- SMEs in Survival Mode as Recession Bites Harder
There is no relief yet for the Small and Medium-scale Enterprises in the country as they continue to struggle to maintain profitability or remain in business, with the cost of operations rising rapidly.
Business owners are worried about the continued free fall of the naira, which dipped to as low as 516 to the United States dollar on the parallel market last week.
Foreign exchange scarcity and increasing cost of importing raw materials, with other challenges of infrastructure deficiency, have continued to increase the cost of doing business in the country.
Many small businesses are now seeking different survival strategies to enable them to remain in business.
The Chief Executive Officer of a firm dealing in printing materials, Mr. Dare Bakare, said the challenges facing the economy started with the exchange rate volatility, which affected a lot of things such as the cost of clearing goods at the ports.
Bakare, who observed that a lot of businesses had been affected by the economic recession, noted that tariffs rose beyond reasonable levels and even additional levies not part of the clearing were introduced at the ports.
With the prices of goods and services rising in the country, he said the harsh business environment was forcing entrepreneurs to draw out their plans with the expectation of improvement in the economy.
According to him, the Treasury Single Account introduced by the Federal Government made Deposit Money Banks to lose a lot of money because most of the government funds were moved to the Central Bank of Nigeria from the DMBs.
He said the development affected the liquidity of the banks and their ability to meet the needs of the SMEs seeking loans from them.
“We try to ensure that we operate on a moderate level so that our prices are not too high or too low so that we can keep the business going because we believe it will not continue this way; things will improve,” he said.
Aside from the fall in oil prices, he said the resurgence in militant attacks in the Niger Delta affected the government’s revenue from oil sales.
Bakare also said that war against corruption as well as good leadership at a time of recession would help the country to get out of the economic quagmire quickly.
“They should negotiate with the Niger Delta militants to stop the bombings. The government should also recover looted funds from those who stole and the money should be returned to the economy, and all those thieves should be arrested,” he said.
The Managing Director, Topgy Group, Mr.
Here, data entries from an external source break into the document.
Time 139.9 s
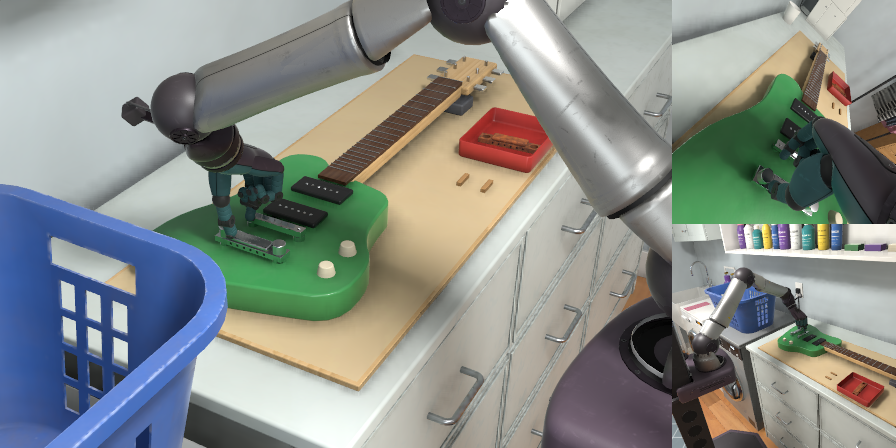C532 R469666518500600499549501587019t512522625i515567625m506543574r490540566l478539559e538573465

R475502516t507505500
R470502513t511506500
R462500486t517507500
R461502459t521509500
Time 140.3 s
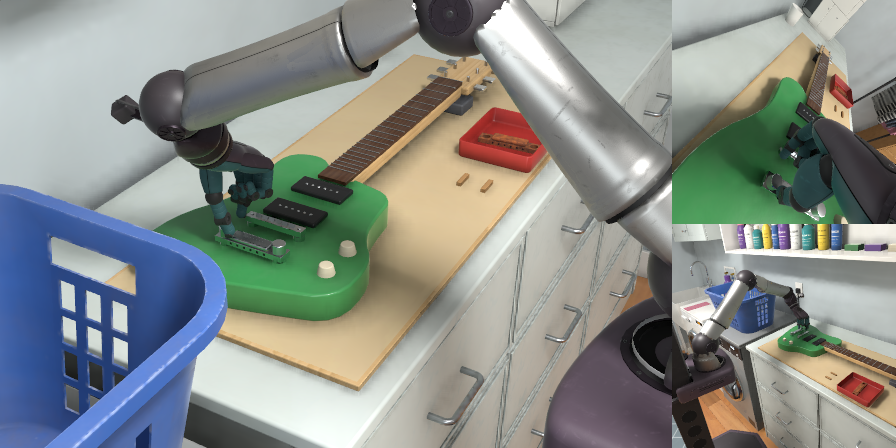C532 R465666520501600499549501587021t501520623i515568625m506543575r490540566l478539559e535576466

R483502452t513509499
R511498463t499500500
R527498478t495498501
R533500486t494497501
Tokunbo Oshinyemi, said the harsh business environment and difficulty in getting raw materials due to forex scarcity made the company to resort to alternative funding.
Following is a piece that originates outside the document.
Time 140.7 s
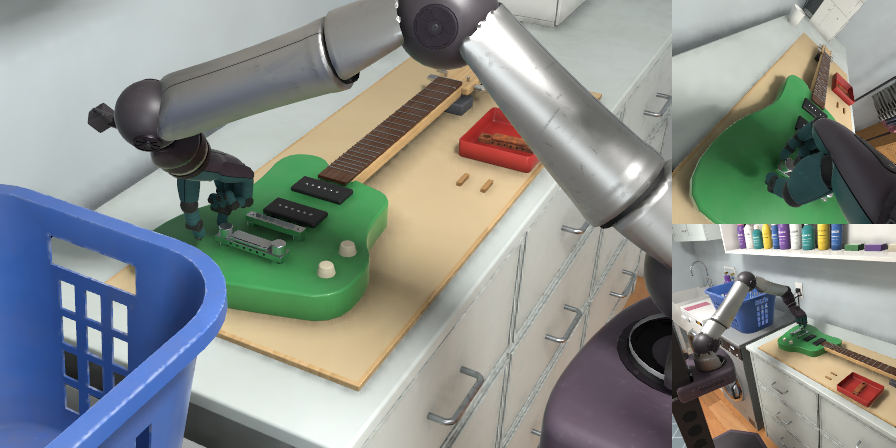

He said, “We do not put the whole pressure on our clients in our pricing; we still maintain our pricing based on that, our clients are able to still find us very attractive, unlike many competitors that have increased their prices. With that, we are able to maintain our clients.”
According to him, the recession has made it important for firms to manage their fixed assets.
“A lot of organisations now have to manage their fixed assets because they don’t have money to buy new ones,” Oshinyemi said.
According to him, the ability to maintain prices in order to retain customers has been a top priority for the organisation.
He said, “Not increasing our prices has reduced the profit margin significantly, but what is affecting us is affecting our customers.
“It is better to retain our customers when things are difficult than to lose them because you want to increase pricing. We want to maintain our clients despite the fact that our environment does not warrant it,” he said.
An insurance broker, Mr. Dele Kareem, said for most countries that had experienced recession, it was always an opportunity for small-scale firms to grow.
He explained that this could be achieved by taking advantage of opportunities around them.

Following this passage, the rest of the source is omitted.